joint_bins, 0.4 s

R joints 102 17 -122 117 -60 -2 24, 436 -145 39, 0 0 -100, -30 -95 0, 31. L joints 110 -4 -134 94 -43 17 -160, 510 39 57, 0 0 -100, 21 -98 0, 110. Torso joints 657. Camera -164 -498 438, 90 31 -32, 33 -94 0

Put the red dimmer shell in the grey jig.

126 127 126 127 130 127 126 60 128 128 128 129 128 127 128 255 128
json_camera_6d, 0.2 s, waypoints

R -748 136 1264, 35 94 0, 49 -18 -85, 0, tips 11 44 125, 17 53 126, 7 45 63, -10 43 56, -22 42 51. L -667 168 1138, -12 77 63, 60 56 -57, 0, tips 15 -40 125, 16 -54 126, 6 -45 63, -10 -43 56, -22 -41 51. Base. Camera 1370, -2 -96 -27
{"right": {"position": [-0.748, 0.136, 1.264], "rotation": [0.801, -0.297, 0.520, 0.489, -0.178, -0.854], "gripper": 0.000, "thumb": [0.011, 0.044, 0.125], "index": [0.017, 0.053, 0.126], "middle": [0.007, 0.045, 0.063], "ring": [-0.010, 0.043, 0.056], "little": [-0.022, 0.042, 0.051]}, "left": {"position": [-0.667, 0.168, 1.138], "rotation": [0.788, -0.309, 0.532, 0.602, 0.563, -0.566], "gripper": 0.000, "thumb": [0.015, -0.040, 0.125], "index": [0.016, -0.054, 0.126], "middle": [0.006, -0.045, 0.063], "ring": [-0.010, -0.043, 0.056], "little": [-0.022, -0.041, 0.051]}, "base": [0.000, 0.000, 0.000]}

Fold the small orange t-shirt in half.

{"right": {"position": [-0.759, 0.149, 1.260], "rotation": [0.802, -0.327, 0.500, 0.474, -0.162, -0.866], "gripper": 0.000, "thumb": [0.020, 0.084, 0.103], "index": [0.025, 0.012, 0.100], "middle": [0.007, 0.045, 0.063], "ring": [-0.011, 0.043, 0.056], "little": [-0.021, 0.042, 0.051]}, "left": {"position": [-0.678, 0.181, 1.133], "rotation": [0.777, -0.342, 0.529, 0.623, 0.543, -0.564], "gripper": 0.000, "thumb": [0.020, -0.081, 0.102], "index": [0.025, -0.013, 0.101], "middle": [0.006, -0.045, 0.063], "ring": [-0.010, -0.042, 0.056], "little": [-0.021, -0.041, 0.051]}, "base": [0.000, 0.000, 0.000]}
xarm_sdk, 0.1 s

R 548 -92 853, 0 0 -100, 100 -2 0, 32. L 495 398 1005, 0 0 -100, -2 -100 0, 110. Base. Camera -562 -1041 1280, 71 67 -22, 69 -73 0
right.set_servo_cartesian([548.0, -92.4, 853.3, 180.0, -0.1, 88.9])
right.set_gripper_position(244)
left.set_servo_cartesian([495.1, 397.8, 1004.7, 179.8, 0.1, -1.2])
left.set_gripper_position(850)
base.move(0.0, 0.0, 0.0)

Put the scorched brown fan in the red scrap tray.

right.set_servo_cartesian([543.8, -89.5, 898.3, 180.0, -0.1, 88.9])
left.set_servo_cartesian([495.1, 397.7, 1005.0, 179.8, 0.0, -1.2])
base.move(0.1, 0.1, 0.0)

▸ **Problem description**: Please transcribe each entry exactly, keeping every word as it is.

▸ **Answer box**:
joint_bins, 0.4 s

R joints 102 17 -122 117 -60 -2 24, 436 -145 39, 0 0 -100, -30 -95 0, 31. L joints 110 -4 -134 94 -43 17 -160, 510 39 57, 0 0 -100, 21 -98 0, 110. Torso joints 657. Camera -164 -498 438, 90 31 -32, 33 -94 0

Put the red dimmer shell in the grey jig.

126 127 126 127 130 127 126 60 128 128 128 129 128 127 128 255 128
json_camera_6d, 0.2 s, waypoints

R -748 136 1264, 35 94 0, 49 -18 -85, 0, tips 11 44 125, 17 53 126, 7 45 63, -10 43 56, -22 42 51. L -667 168 1138, -12 77 63, 60 56 -57, 0, tips 15 -40 125, 16 -54 126, 6 -45 63, -10 -43 56, -22 -41 51. Base. Camera 1370, -2 -96 -27
{"right": {"position": [-0.748, 0.136, 1.264], "rotation": [0.801, -0.297, 0.520, 0.489, -0.178, -0.854], "gripper": 0.000, "thumb": [0.011, 0.044, 0.125], "index": [0.017, 0.053, 0.126], "middle": [0.007, 0.045, 0.063], "ring": [-0.010, 0.043, 0.056], "little": [-0.022, 0.042, 0.051]}, "left": {"position": [-0.667, 0.168, 1.138], "rotation": [0.788, -0.309, 0.532, 0.602, 0.563, -0.566], "gripper": 0.000, "thumb": [0.015, -0.040, 0.125], "index": [0.016, -0.054, 0.126], "middle": [0.006, -0.045, 0.063], "ring": [-0.010, -0.043, 0.056], "little": [-0.022, -0.041, 0.051]}, "base": [0.000, 0.000, 0.000]}

Fold the small orange t-shirt in half.

{"right": {"position": [-0.759, 0.149, 1.260], "rotation": [0.802, -0.327, 0.500, 0.474, -0.162, -0.866], "gripper": 0.000, "thumb": [0.020, 0.084, 0.103], "index": [0.025, 0.012, 0.100], "middle": [0.007, 0.045, 0.063], "ring": [-0.011, 0.043, 0.056], "little": [-0.021, 0.042, 0.051]}, "left": {"position": [-0.678, 0.181, 1.133], "rotation": [0.777, -0.342, 0.529, 0.623, 0.543, -0.564], "gripper": 0.000, "thumb": [0.020, -0.081, 0.102], "index": [0.025, -0.013, 0.101], "middle": [0.006, -0.045, 0.063], "ring": [-0.010, -0.042, 0.056], "little": [-0.021, -0.041, 0.051]}, "base": [0.000, 0.000, 0.000]}
xarm_sdk, 0.1 s

R 548 -92 853, 0 0 -100, 100 -2 0, 32. L 495 398 1005, 0 0 -100, -2 -100 0, 110. Base. Camera -562 -1041 1280, 71 67 -22, 69 -73 0
right.set_servo_cartesian([548.0, -92.4, 853.3, 180.0, -0.1, 88.9])
right.set_gripper_position(244)
left.set_servo_cartesian([495.1, 397.8, 1004.7, 179.8, 0.1, -1.2])
left.set_gripper_position(850)
base.move(0.0, 0.0, 0.0)

Put the scorched brown fan in the red scrap tray.

right.set_servo_cartesian([543.8, -89.5, 898.3, 180.0, -0.1, 88.9])
left.set_servo_cartesian([495.1, 397.7, 1005.0, 179.8, 0.0, -1.2])
base.move(0.1, 0.1, 0.0)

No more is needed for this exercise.